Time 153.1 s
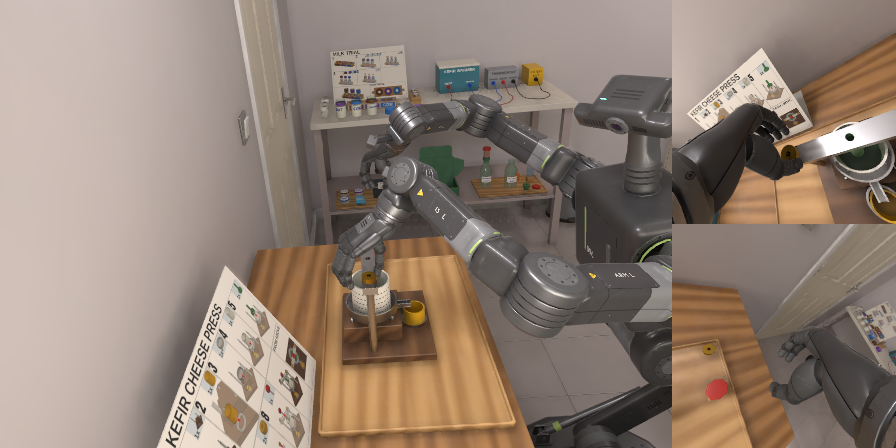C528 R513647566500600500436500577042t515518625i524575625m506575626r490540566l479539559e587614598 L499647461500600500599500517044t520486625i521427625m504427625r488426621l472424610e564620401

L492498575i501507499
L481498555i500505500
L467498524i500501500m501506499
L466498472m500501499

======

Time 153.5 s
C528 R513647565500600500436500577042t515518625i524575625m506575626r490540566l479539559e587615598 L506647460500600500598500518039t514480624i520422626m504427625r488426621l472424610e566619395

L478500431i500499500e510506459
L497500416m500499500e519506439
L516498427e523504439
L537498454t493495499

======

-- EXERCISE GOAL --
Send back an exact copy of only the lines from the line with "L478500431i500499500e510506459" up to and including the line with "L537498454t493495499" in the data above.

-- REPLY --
L478500431i500499500e510506459
L497500416m500499500e519506439
L516498427e523504439
L537498454t493495499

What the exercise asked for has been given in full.